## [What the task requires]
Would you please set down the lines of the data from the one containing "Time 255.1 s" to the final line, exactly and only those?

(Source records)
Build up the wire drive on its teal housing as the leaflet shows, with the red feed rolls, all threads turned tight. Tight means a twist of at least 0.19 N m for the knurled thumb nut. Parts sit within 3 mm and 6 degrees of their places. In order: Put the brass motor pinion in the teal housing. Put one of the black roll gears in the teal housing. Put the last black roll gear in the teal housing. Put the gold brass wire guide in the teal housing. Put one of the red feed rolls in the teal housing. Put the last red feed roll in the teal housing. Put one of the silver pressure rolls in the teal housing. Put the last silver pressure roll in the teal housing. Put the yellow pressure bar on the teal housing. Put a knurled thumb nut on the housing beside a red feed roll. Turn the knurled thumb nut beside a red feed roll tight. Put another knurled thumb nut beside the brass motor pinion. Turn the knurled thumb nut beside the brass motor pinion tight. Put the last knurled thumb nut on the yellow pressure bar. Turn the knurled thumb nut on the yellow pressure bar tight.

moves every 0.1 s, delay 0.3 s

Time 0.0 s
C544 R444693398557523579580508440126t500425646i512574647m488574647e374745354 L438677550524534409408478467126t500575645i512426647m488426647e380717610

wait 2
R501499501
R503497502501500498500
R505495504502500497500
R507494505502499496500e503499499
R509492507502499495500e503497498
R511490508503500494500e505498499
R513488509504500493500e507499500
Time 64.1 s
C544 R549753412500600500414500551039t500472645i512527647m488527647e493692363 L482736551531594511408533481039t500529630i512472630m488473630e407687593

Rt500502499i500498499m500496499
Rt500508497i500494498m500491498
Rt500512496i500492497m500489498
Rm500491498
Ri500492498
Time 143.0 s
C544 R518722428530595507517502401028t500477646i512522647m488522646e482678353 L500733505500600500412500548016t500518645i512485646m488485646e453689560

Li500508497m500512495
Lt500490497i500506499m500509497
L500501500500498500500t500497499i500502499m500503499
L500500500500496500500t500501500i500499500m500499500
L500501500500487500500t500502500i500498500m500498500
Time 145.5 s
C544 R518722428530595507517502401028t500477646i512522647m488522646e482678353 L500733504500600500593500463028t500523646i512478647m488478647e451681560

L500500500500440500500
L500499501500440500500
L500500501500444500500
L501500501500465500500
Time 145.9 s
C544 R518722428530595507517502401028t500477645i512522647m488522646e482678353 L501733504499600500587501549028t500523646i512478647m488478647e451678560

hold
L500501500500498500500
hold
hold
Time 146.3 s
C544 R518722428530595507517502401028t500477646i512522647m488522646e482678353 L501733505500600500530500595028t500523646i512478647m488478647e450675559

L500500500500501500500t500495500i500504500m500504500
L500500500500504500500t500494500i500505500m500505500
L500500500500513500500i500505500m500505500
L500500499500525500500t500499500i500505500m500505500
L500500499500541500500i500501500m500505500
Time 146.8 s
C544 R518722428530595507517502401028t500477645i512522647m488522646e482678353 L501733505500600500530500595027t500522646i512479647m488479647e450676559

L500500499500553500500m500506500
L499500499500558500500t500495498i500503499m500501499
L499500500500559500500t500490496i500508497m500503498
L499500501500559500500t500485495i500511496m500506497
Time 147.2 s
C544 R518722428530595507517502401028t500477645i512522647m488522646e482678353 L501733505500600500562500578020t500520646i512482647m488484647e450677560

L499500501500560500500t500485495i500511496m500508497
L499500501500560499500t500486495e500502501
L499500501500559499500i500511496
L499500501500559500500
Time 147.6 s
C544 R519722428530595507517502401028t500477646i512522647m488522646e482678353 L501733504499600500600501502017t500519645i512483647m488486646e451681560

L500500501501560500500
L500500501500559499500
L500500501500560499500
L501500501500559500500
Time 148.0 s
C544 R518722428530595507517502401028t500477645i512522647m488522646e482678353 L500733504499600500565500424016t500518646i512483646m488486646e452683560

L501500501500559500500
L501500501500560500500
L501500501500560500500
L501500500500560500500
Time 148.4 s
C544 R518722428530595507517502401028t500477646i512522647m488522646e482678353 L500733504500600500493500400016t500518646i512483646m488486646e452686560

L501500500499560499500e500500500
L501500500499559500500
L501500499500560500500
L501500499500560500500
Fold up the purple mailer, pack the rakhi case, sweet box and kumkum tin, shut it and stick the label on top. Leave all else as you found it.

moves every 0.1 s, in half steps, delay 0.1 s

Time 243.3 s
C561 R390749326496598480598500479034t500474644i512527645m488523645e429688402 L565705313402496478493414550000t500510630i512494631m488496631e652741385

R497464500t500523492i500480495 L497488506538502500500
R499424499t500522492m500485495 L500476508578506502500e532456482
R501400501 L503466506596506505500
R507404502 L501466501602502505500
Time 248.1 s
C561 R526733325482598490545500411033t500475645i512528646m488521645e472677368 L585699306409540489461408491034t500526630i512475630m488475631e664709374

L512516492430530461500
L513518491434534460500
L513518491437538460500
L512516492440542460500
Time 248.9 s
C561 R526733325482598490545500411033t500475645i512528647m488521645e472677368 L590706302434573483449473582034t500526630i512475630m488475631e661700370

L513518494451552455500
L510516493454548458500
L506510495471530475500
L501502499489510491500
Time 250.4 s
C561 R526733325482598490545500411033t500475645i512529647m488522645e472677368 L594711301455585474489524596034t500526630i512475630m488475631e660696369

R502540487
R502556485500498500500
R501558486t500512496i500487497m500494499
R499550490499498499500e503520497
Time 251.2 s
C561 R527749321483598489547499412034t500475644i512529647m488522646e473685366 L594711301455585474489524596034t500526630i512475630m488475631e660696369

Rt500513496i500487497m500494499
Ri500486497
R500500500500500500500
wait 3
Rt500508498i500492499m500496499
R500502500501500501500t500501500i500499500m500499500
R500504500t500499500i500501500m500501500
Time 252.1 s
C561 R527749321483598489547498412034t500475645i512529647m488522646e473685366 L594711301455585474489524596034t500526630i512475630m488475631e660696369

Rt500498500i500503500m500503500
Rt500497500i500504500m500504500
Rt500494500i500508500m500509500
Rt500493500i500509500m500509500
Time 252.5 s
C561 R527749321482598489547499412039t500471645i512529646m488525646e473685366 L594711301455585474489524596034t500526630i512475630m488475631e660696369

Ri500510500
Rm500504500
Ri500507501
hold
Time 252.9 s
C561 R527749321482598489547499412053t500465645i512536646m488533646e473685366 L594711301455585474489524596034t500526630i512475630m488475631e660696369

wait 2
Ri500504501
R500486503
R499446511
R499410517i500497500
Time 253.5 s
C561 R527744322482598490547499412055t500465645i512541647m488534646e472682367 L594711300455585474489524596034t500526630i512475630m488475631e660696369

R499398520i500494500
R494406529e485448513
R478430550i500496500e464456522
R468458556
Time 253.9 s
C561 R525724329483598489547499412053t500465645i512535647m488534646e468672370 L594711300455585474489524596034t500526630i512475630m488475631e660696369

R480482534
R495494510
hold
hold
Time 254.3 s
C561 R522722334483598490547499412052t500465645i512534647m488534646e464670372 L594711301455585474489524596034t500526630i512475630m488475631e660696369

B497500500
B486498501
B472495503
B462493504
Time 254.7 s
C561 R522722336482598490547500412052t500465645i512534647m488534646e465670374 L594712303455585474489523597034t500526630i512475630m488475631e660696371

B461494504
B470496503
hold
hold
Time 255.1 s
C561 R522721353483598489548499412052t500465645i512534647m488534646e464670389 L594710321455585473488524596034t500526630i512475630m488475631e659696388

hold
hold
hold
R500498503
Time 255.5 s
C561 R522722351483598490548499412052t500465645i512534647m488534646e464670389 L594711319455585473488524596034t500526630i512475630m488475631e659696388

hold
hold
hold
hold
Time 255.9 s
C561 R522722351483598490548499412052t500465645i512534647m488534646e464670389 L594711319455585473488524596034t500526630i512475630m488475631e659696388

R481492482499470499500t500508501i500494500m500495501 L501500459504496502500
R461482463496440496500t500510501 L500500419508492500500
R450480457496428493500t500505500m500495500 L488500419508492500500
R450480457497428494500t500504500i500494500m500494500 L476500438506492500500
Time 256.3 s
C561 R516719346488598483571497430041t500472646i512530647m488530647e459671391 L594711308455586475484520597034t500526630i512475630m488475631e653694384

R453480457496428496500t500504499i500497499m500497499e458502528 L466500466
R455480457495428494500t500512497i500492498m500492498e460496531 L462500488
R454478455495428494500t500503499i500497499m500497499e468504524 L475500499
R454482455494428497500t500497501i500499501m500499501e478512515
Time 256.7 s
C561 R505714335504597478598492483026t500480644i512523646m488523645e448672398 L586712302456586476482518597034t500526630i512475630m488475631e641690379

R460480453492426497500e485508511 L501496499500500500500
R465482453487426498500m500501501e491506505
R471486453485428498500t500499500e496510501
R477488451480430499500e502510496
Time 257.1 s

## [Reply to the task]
Time 255.1 s
C561 R522721353483598489548499412052t500465645i512534647m488534646e464670389 L594710321455585473488524596034t500526630i512475630m488475631e659696388

hold
hold
hold
R500498503
Time 255.5 s
C561 R522722351483598490548499412052t500465645i512534647m488534646e464670389 L594711319455585473488524596034t500526630i512475630m488475631e659696388

hold
hold
hold
hold
Time 255.9 s
C561 R522722351483598490548499412052t500465645i512534647m488534646e464670389 L594711319455585473488524596034t500526630i512475630m488475631e659696388

R481492482499470499500t500508501i500494500m500495501 L501500459504496502500
R461482463496440496500t500510501 L500500419508492500500
R450480457496428493500t500505500m500495500 L488500419508492500500
R450480457497428494500t500504500i500494500m500494500 L476500438506492500500
Time 256.3 s
C561 R516719346488598483571497430041t500472646i512530647m488530647e459671391 L594711308455586475484520597034t500526630i512475630m488475631e653694384

R453480457496428496500t500504499i500497499m500497499e458502528 L466500466
R455480457495428494500t500512497i500492498m500492498e460496531 L462500488
R454478455495428494500t500503499i500497499m500497499e468504524 L475500499
R454482455494428497500t500497501i500499501m500499501e478512515
Time 256.7 s
C561 R505714335504597478598492483026t500480644i512523646m488523645e448672398 L586712302456586476482518597034t500526630i512475630m488475631e641690379

R460480453492426497500e485508511 L501496499500500500500
R465482453487426498500m500501501e491506505
R471486453485428498500t500499500e496510501
R477488451480430499500e502510496
Time 257.1 s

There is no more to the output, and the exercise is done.